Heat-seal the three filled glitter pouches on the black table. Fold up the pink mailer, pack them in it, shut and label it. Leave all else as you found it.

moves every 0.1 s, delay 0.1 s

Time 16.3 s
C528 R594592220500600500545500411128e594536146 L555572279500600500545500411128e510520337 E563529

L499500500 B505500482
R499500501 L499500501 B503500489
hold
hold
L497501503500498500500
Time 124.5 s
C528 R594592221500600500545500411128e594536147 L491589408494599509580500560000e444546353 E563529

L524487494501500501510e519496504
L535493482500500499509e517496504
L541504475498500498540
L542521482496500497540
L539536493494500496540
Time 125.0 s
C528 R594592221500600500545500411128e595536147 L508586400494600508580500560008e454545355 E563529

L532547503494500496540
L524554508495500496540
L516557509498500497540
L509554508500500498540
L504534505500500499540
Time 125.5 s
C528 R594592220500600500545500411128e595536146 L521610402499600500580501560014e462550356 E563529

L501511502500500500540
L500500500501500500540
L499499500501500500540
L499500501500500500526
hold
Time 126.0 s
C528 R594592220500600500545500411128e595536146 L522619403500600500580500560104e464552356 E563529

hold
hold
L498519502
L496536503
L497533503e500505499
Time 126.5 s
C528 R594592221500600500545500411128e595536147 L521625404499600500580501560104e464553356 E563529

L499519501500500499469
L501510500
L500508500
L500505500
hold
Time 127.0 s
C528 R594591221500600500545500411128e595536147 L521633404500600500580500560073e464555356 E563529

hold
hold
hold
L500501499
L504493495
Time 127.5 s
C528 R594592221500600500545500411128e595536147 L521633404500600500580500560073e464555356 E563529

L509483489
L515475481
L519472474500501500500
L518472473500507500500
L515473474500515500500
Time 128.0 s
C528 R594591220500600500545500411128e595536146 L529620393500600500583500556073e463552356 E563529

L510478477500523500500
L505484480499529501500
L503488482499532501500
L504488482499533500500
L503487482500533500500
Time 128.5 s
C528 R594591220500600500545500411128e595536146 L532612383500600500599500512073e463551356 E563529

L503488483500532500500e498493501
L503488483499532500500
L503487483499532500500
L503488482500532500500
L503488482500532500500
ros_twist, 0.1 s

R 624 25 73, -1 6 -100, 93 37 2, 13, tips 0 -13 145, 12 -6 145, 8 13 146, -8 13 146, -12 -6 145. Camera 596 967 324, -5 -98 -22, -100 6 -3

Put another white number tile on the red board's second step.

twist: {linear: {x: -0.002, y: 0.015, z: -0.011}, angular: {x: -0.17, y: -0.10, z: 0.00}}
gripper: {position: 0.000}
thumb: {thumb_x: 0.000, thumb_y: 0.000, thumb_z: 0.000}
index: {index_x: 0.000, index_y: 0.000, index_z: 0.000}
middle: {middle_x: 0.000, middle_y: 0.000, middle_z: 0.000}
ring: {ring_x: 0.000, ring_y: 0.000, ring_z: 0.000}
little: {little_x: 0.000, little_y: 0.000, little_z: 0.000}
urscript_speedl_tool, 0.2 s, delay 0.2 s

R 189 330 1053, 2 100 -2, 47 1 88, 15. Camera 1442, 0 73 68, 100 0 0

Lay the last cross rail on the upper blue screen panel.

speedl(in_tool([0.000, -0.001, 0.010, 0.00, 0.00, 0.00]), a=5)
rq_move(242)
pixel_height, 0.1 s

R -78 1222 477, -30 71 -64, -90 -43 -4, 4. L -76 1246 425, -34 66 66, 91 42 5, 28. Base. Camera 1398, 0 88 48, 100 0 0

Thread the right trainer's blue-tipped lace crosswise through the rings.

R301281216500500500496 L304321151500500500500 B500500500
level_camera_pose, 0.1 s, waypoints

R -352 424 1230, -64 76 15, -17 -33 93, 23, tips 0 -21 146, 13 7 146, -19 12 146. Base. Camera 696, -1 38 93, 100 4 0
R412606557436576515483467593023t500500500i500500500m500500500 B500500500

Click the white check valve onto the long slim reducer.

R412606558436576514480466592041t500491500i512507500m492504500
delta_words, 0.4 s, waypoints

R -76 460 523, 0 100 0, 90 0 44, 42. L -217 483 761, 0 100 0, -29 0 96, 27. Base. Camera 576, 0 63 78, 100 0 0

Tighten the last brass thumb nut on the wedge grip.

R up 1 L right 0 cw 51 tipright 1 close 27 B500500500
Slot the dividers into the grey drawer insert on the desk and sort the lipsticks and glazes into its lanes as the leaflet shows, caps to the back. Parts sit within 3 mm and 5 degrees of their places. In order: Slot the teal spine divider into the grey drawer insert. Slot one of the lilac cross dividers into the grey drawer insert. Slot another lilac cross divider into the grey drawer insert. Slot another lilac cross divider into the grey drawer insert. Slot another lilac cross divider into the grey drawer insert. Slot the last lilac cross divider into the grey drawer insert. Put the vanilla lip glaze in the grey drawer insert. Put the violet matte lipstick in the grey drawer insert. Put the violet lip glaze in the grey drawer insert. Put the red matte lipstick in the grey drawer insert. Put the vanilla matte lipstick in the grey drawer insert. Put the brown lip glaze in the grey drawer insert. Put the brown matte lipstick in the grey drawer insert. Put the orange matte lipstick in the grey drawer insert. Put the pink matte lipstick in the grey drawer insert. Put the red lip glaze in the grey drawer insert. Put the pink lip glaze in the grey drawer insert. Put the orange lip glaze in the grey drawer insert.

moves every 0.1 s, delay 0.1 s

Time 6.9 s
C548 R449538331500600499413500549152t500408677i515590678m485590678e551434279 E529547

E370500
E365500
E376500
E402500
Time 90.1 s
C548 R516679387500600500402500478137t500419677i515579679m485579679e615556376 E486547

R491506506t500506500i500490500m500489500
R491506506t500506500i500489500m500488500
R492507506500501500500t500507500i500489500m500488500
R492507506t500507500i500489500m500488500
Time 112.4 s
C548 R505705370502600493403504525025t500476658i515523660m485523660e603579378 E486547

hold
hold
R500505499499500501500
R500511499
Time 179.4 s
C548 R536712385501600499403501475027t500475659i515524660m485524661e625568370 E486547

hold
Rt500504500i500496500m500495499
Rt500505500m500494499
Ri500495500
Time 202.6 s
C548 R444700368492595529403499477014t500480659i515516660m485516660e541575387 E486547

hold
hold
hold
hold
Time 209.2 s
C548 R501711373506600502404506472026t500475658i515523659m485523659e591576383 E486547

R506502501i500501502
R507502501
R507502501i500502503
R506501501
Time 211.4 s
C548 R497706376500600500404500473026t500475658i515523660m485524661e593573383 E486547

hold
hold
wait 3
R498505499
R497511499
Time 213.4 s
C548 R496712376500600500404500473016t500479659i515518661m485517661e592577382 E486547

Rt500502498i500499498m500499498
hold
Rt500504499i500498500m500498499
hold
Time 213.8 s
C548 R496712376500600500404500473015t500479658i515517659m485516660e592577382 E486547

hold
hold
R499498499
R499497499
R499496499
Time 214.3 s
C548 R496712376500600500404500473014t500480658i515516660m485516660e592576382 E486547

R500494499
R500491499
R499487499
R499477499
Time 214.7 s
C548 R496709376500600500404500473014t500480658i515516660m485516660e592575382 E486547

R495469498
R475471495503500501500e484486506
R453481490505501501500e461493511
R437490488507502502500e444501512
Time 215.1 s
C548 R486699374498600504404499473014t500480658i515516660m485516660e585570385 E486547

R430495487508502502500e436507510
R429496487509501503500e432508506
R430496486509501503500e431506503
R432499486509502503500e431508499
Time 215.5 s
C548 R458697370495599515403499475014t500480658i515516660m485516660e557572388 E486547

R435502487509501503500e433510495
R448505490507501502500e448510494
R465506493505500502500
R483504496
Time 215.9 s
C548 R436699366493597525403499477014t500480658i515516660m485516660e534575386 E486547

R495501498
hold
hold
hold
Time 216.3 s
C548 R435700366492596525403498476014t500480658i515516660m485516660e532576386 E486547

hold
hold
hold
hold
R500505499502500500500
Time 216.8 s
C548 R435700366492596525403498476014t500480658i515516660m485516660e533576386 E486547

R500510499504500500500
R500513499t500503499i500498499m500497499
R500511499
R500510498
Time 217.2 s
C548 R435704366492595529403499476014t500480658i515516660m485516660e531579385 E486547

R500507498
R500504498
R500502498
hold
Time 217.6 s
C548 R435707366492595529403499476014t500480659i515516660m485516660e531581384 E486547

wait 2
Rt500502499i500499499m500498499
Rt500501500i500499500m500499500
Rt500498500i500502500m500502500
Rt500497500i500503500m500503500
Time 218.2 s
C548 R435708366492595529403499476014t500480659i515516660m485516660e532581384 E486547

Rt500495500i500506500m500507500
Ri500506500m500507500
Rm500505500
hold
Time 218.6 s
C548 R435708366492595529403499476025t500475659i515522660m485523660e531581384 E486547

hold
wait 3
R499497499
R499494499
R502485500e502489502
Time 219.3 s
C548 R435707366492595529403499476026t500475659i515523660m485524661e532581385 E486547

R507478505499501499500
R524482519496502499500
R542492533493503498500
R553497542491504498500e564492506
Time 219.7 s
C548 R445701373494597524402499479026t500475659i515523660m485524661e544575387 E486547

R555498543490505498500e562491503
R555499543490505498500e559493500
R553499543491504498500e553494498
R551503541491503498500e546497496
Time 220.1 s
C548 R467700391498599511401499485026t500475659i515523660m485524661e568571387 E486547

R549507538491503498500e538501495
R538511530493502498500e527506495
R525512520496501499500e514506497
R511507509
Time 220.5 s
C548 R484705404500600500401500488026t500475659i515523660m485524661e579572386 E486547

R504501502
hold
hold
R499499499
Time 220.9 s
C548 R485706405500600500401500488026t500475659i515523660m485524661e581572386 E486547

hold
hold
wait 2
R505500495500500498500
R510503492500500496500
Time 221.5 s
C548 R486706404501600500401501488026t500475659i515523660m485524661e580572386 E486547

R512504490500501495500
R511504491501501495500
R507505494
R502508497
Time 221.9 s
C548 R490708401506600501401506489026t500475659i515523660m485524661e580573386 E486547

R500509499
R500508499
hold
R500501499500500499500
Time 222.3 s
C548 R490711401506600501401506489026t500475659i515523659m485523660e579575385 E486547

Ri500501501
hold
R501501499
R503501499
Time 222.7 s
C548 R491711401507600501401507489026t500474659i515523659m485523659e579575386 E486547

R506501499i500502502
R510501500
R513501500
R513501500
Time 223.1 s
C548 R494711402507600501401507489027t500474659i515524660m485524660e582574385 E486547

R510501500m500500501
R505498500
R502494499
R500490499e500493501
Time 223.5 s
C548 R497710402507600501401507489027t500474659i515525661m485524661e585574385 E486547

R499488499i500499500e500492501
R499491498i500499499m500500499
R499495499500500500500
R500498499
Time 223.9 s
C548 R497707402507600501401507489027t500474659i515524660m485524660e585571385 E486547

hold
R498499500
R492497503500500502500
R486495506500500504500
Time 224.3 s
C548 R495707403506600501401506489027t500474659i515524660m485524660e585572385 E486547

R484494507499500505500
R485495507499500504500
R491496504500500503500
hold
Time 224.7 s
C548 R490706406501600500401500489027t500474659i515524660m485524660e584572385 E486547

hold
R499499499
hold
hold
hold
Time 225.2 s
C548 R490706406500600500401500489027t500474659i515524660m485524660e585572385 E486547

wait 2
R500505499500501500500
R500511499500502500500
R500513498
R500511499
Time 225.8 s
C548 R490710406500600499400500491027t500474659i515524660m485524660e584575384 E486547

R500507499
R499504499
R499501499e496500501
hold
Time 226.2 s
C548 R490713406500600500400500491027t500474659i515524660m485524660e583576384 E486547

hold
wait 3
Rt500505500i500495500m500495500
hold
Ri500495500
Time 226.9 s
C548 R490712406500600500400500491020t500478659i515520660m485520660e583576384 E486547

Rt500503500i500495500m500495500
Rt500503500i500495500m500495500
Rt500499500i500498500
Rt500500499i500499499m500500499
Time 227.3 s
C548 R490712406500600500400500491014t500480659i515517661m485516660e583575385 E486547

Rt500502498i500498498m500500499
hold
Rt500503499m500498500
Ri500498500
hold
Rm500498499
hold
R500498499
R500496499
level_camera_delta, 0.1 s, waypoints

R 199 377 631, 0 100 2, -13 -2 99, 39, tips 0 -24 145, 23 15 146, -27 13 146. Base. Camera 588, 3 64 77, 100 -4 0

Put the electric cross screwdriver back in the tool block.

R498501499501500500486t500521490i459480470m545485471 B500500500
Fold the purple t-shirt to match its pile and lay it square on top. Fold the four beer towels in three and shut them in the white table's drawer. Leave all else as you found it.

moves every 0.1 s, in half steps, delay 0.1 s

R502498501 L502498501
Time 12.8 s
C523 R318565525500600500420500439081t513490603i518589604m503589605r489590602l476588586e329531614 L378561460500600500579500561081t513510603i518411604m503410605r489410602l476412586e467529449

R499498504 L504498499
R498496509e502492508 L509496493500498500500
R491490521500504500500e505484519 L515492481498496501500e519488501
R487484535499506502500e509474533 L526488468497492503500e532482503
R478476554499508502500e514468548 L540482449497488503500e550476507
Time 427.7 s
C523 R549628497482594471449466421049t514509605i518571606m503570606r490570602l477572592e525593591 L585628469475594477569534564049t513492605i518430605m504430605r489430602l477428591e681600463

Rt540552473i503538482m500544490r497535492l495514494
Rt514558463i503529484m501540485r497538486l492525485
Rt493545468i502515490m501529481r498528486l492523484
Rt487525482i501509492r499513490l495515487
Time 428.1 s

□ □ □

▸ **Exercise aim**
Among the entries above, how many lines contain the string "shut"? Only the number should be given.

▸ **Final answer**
2